ソフトウェアが混乱しすぎないように、表示は役割ベースになっている。つまり、例えば縫製担当者は次の注文しか見ることができないが、物流担当者は今日どの荷物が家を出なければならないかを正確に知ることができる。生産管理だけでなく、古典的なMIS/ERPビューもある。このようにして収集された情報を使って、後算定や製品開発さえも合理化することができる。「将来的には、データ分析に人工知能を活用する予定です」と彼は言う。
「アレクサンダー・バイルケンは言う。「私たちは一貫して、毎日3交代制で生産を行っています。「注文は、可能であれば午前中に印刷され、午後遅くに梱包されます。このため、保管スペースはほとんど必要なく、注文がどこにあるのか、いつでもすぐにお客様に伝えることができます。結局のところ、プロシージスではプリントを売るだけでなく、何よりも顧客にとって適切な場所に適切な時間に届くという安心感を売っているのです”

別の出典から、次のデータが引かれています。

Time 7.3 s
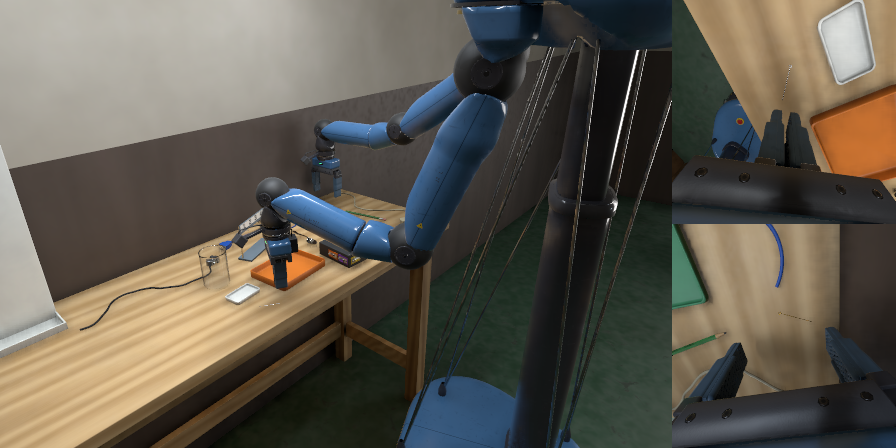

昇華プリントとUVプリントは、例えばDurst P5 510を使ってレムヴェルダーで生産される。画像出典:Procedes.

生産の自動化
しかし、このような一貫したデジタル化されたワークフローには、単なるソフトウェア以上のものが必要である。ヨーロッパ向けのテキスタイル印刷の注文は、レンヴェルダーとケルンで生産されている。グループ内の他の拠点は、例えば、プレート印刷や広告技術に重点を置いている。テキスタイルには昇華プリントかUVダイレクトプリントのみが使用される。生産は、プリント幅5メートルまでの堅牢な工業用機械で行われる。

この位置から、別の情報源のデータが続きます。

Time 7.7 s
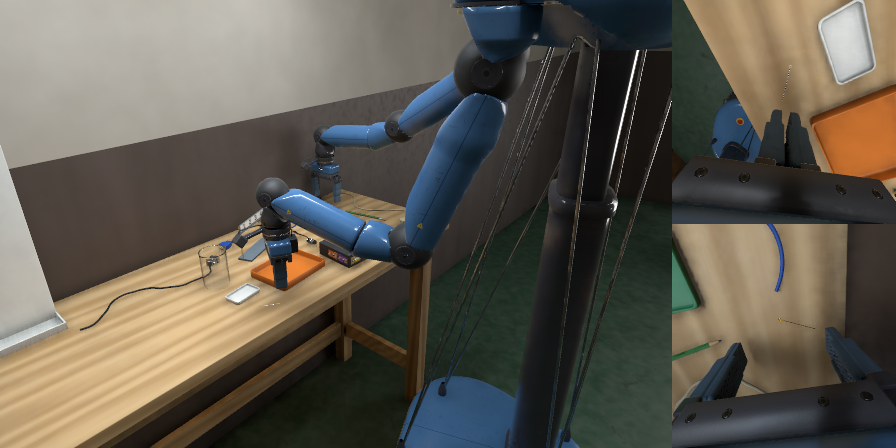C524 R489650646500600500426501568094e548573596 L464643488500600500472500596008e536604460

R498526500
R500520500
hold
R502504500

「大量に購入できる標準的な素材に集中しています。そのため、ロールの交換に必要な時間はわずかで、その後の加工で設定を変更する必要はほとんどありません。当社の印刷製品は、当社独自の配管やフレーム・プロファイルに一貫して最適化されています。多くのお客様が、長年にわたって展示会用スタンドにこれらを使用しています。これは、展示会建設におけるエコロジカル・フットプリントの削減にも役立っています。”
ドイツのデジタル化?始まっている
自動化とデジタル化の組み合わせがプロシージャでこれほどうまくいっているのは驚くべきことだ。ドイツとその従業員は、どちらかというとデジタル・プロセスに懐疑的だと考えられている。「チームの期待に応えられず、ソフトウェアが会社独自の非標準的なプロセスに合わせられすぎていることが原因であることが多いようです」とアレクサンダー・ベイルケンは言う。
「自動化とデジタル化によって作業工程が縮小されたり、従業員が解雇されたり、ワークフローが機能しなくなったりすると、抵抗が生じます。一貫したチェンジマネジメントと、従業員一人ひとりが大切にされる前向きな企業文化が、捺染印刷における自動化とデジタル化の成功に貢献する。”